In questo quadro, la ricorrenza di Washington a operazioni di forte impatto mediatico risponde alla necessità di sostenere la narrazione di una presunta guerra al narcotraffico. Una narrazione che, oltre alla sua inefficacia pratica, persegue un obiettivo politico preciso: criminalizzare il Venezuela e preparare il terreno a nuove forme di aggressione nella regione.

Il mito del Cartello dei Soli

L’accusa secondo cui in Venezuela opererebbe un presunto Cartel de los Soles è stata uno dei principali strumenti di Washington per associare il paese al narcotraffico. Petro l’ha liquidata nella sua intervista, affermando che quell’organizzazione semplicemente non esiste.

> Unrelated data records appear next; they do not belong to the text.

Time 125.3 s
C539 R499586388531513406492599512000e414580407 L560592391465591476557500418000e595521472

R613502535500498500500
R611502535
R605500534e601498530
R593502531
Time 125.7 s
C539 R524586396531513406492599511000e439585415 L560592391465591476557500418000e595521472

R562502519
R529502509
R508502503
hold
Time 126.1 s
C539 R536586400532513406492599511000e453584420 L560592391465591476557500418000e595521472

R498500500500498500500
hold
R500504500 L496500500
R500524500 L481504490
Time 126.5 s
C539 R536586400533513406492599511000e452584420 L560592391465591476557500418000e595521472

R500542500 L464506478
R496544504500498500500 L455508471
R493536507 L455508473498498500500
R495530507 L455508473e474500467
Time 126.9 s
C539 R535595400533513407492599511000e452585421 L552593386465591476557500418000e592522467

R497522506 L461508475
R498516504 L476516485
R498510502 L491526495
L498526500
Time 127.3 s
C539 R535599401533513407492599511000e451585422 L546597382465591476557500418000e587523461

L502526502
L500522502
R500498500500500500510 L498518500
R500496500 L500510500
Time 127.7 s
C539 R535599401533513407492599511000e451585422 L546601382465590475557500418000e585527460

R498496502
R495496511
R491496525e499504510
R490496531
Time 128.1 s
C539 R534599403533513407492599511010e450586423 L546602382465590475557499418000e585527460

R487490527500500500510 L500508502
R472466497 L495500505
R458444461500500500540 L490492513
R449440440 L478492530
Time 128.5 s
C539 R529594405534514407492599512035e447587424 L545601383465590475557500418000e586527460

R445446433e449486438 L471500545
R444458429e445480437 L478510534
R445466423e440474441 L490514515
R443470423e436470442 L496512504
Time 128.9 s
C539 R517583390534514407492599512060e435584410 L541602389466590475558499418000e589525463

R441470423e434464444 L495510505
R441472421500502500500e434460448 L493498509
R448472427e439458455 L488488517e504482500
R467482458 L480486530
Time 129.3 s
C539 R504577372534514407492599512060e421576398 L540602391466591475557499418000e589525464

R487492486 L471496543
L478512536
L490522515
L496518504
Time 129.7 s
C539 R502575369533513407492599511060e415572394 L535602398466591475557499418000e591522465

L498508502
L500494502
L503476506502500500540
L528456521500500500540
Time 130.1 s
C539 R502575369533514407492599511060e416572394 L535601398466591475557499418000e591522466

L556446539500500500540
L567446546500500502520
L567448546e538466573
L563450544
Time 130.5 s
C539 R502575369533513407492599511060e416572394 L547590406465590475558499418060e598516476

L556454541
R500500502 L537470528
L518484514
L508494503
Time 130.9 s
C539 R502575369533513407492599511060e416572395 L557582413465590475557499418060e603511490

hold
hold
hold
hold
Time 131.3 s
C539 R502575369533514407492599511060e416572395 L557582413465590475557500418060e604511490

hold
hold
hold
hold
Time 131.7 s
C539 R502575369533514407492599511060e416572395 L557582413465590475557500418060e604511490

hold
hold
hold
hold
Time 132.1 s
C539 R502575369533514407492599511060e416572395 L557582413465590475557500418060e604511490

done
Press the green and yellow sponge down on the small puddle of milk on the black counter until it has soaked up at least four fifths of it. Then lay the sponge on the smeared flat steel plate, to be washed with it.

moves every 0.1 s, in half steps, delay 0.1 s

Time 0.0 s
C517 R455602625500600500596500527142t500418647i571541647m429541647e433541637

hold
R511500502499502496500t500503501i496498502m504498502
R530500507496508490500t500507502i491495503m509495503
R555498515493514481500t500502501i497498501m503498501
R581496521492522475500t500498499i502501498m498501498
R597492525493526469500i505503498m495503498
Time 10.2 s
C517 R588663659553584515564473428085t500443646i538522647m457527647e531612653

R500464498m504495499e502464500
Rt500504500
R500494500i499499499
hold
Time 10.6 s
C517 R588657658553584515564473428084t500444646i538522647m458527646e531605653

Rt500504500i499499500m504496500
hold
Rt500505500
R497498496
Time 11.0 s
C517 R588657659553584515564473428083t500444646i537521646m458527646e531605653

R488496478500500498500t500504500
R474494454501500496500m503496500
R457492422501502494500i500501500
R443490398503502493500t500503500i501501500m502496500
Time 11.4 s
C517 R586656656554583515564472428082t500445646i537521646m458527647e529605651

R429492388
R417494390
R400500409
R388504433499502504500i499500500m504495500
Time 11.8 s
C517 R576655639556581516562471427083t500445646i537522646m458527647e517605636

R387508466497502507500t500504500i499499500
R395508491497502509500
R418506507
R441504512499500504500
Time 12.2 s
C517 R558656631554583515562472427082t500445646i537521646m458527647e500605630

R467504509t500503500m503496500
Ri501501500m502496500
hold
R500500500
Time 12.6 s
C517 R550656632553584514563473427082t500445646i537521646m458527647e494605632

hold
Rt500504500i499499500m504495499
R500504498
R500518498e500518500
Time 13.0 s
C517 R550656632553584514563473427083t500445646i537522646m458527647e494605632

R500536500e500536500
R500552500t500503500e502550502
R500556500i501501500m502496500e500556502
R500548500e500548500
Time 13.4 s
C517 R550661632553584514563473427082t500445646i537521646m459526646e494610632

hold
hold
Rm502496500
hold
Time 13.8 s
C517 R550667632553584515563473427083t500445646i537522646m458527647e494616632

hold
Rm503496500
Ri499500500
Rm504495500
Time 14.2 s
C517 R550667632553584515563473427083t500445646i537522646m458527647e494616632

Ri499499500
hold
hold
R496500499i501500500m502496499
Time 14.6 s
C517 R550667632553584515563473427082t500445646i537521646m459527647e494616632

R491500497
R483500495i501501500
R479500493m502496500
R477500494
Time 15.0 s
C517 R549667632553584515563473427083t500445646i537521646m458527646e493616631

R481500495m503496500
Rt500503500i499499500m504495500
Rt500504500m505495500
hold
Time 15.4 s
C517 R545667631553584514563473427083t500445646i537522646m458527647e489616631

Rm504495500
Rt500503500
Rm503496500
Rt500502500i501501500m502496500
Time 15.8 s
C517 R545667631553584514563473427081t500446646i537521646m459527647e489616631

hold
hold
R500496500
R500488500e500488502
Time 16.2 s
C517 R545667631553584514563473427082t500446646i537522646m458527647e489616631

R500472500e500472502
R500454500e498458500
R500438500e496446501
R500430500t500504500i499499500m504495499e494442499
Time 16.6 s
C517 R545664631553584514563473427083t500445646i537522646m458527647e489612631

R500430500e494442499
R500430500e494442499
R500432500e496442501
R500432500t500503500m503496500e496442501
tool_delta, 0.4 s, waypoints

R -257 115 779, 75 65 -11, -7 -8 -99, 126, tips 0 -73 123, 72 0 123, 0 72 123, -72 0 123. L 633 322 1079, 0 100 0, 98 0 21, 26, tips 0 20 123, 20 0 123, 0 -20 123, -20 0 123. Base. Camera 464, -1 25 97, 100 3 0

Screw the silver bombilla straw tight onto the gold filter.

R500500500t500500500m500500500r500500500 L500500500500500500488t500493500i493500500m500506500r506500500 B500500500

La genealogia di questa narrazione ne rivela il carattere propagandistico. All’inizio degli anni ’90, la CIA diresse la cosiddetta Operación Norte, con cui facilitò l’ingresso di decine di tonnellate di cocaina nel territorio USA con il pretesto di infiltrare i cartelli colombiani. Il successivo riconoscimento da parte dell’agenzia della portata di quell’errore aprì un precedente: per la prima volta si ammetteva ufficialmente che un’operazione sotto copertura aveva contribuito direttamente al narcotraffico. Quel precedente fu poi utilizzato come base per introdurre la figura del Cartel de los Soles.

Da allora, rapporti e pubblicazioni privi di verifica indipendente — come quelli promossi da Emili Blasco dal 2015 — hanno consolidato il racconto, presentando funzionari statali venezuelani come presunti capi regionali. Queste accuse, amplificate dai media internazionali, hanno coinciso con nuove ondate di sanzioni unilaterali contro programmi sociali venezuelani, mostrando così la loro funzione politica più che probatoria.

Le cifre ufficiali contraddicono radicalmente questa costruzione. La DEA stabilisce che il 97% della cocaina che circola negli USA ha origine colombiana e il resto proviene da Perù e Bolivia. Il Venezuela non compare né come produttore né come rotta rilevante nei rapporti forensi né nella valutazione nazionale delle minacce da droga 2024-2025. Nonostante ciò, il mito del Cartello dei Soli continua a essere strumentalizzato come pezzo centrale nella strategia di propaganda contro il paese.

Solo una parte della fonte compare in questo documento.